Search code examples
c++multithreadingtbb

TLS enumerable_thread_specific in TBB


I've been told that enumerable_thread_specific will improve thread performance but I don't understand why. What is the benefit of using enumerable_thread_specific from the Intel Thread Building Block (TBB) library?

The documentation (link) is somewhat hazy in the motivation but seems to indicate that its purpose is to lazily create items in a list in circumstances where you do not know the number of threads in advance as in the TBB documentation example in the link:

#include <cstdio>
#include <utility>

#include "tbb/task_scheduler_init.h"
#include "tbb/enumerable_thread_specific.h"
#include "tbb/parallel_for.h"
#include "tbb/blocked_range.h"

using namespace tbb;

typedef enumerable_thread_specific< std::pair<int,int> > CounterType;
CounterType MyCounters (std::make_pair(0,0));

struct Body {
     void operator()(const tbb::blocked_range<int> &r) const {
          CounterType::reference my_counter = MyCounters.local();
          ++my_counter.first;
          for (int i = r.begin(); i != r.end(); ++i)
              ++my_counter.second;
     }
};

int main() {
     parallel_for( blocked_range<int>(0, 100000000), Body());

     for (CounterType::const_iterator i = MyCounters.begin();
         i != MyCounters.end(); ++i)
     {
            printf("Thread stats:\n");
            printf("     calls to operator(): %d", i->first);
            printf("     total # of iterations executed: %d\n\n",
                 i->second);
    }
}

Is this really necessary and are there other benefits not being listed? It was indicated that there may be advantages for memory access across threads but it's not clear to me how that happens?


Solution

  • The idea of enumerable_thread_specific is to provide a container around the concept of TLS or thread_local in C++11 so that a value assigned by one thread can be later combined/enumerated in another thread.
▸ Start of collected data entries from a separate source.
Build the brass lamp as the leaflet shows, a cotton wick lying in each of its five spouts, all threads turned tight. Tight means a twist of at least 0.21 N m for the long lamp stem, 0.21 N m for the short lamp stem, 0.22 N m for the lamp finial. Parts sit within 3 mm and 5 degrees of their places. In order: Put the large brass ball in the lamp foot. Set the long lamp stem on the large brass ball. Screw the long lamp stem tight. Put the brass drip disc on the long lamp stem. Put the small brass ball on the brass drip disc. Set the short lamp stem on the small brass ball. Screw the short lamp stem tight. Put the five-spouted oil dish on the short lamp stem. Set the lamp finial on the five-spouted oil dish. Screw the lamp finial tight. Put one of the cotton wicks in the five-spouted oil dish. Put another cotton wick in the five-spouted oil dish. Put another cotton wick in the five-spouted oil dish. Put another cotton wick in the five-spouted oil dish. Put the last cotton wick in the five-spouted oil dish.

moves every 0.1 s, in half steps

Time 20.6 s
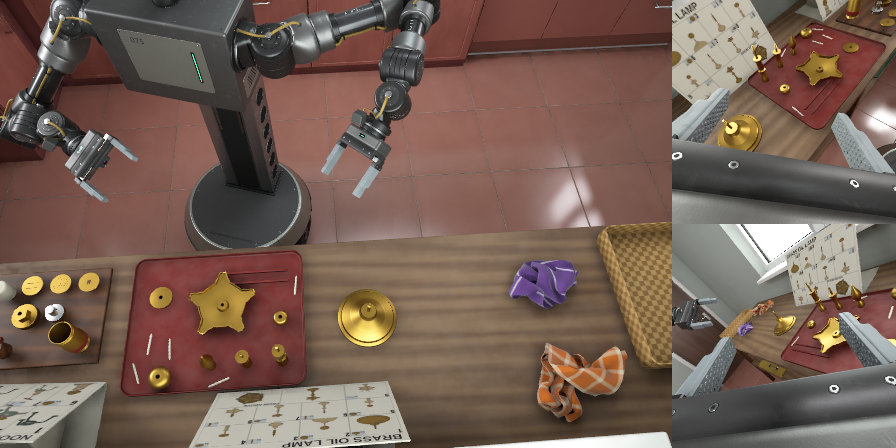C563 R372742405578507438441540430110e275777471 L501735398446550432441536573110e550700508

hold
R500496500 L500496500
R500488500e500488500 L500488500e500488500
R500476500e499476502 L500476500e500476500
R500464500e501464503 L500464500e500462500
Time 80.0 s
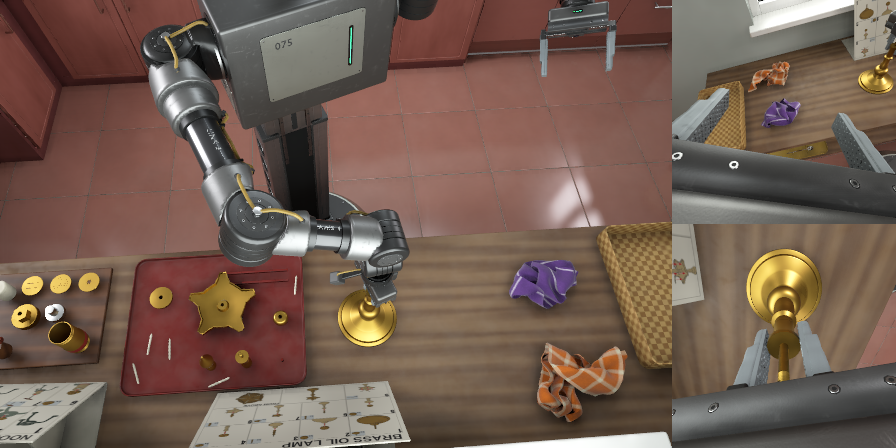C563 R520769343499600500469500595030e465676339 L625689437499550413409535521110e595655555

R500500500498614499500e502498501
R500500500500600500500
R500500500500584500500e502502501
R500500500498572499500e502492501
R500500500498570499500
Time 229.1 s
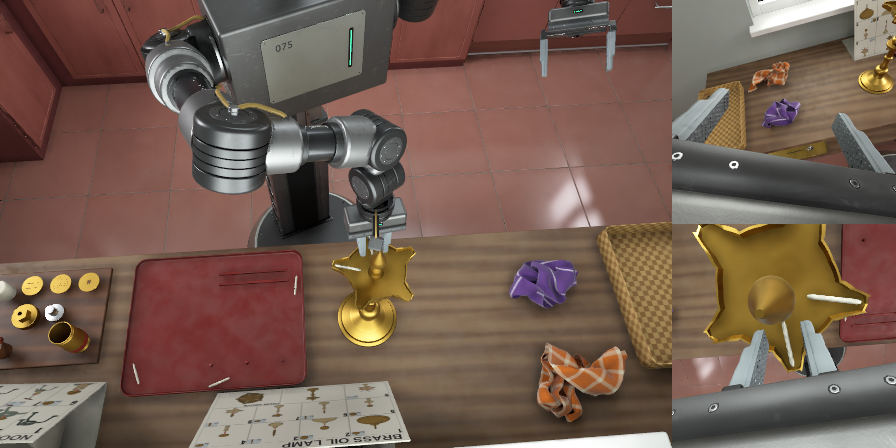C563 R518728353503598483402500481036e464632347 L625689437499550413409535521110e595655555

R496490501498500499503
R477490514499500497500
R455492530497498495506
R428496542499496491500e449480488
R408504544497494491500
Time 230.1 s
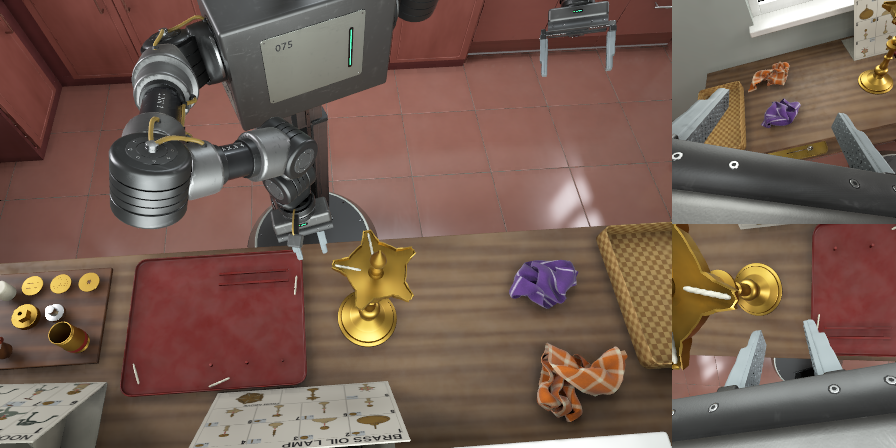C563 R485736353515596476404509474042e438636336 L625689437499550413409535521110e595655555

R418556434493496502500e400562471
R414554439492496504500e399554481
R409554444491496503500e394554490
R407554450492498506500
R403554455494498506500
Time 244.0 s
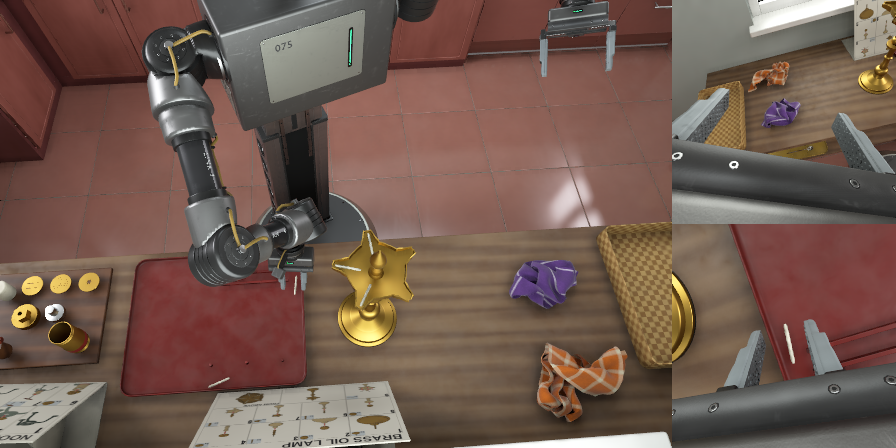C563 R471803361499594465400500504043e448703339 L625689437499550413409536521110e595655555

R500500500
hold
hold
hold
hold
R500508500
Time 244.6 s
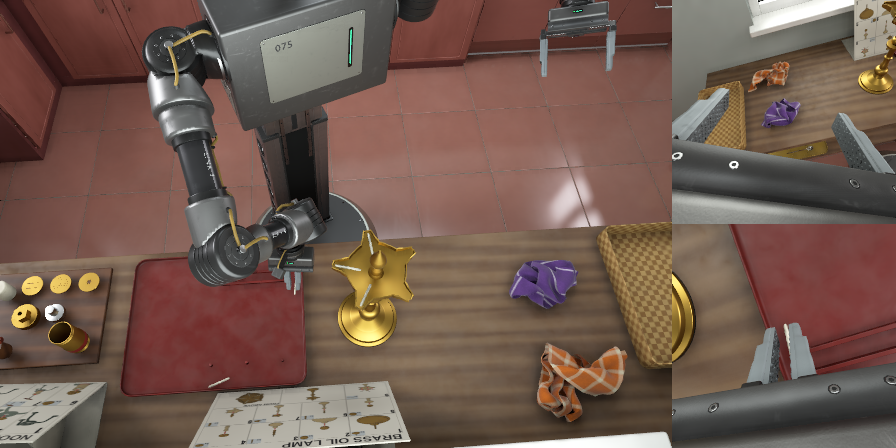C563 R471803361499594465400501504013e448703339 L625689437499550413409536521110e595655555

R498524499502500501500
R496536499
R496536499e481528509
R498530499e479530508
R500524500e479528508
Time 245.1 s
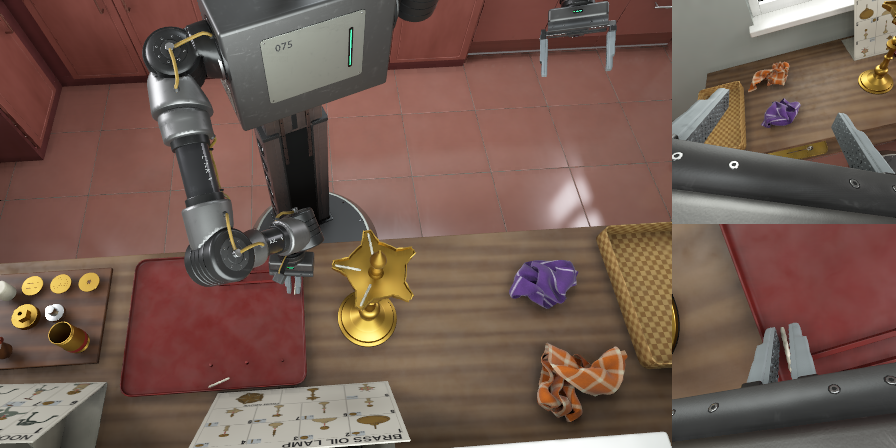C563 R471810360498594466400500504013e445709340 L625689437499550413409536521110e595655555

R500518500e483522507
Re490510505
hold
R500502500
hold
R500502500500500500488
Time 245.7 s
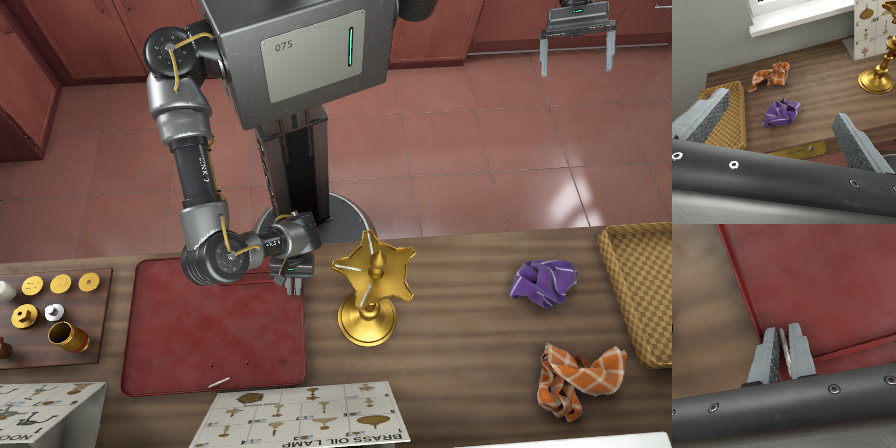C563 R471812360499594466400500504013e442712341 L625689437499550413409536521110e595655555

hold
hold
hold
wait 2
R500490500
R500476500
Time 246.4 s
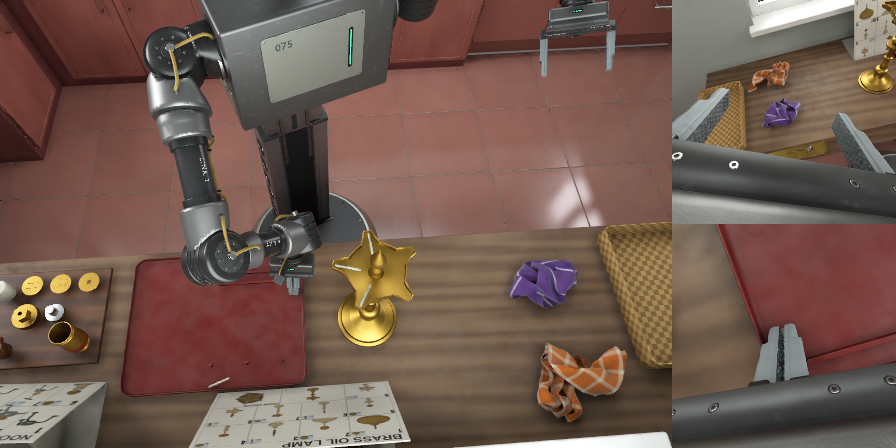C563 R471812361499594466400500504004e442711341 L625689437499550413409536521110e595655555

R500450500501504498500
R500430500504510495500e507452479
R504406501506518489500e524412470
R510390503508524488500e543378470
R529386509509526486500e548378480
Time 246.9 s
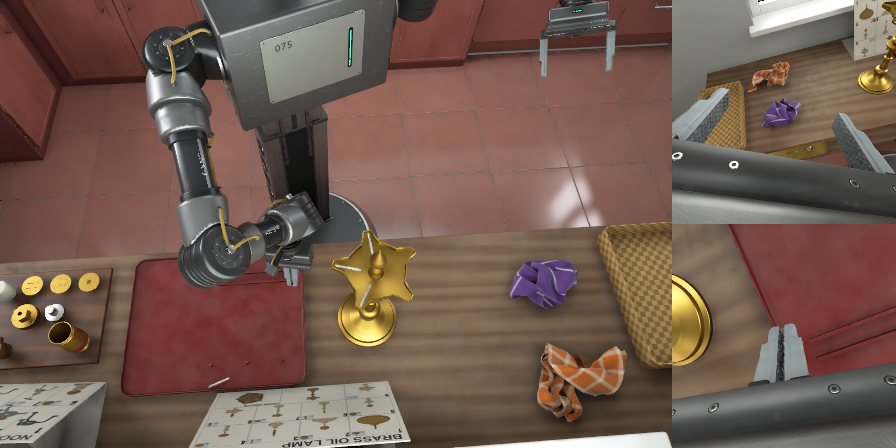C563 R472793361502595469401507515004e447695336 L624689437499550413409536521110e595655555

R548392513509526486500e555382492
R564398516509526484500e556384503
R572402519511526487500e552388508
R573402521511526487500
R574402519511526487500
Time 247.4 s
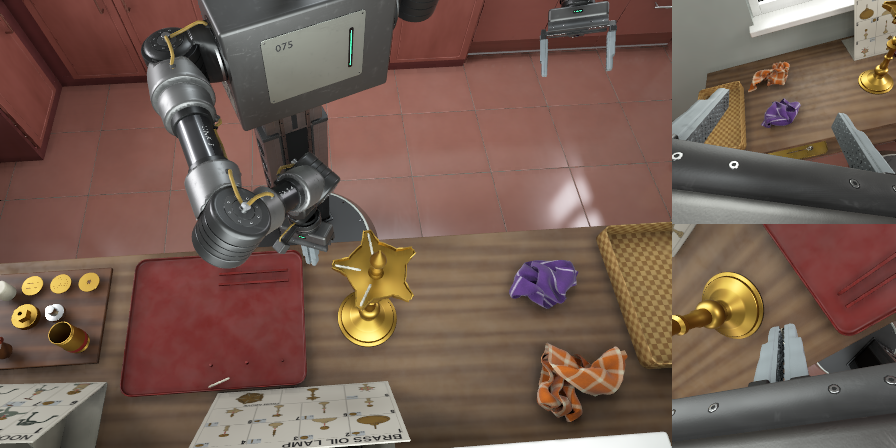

What actually contributes to the performance benefit is this common property of the aforementioned concepts.

    Generally, TLS allows to avoid contention between threads for the processor cache or a mutex which will occur otherwise for a shared global object. See this blog for more details and explanations for the similar container combinable<> which is also available in TBB.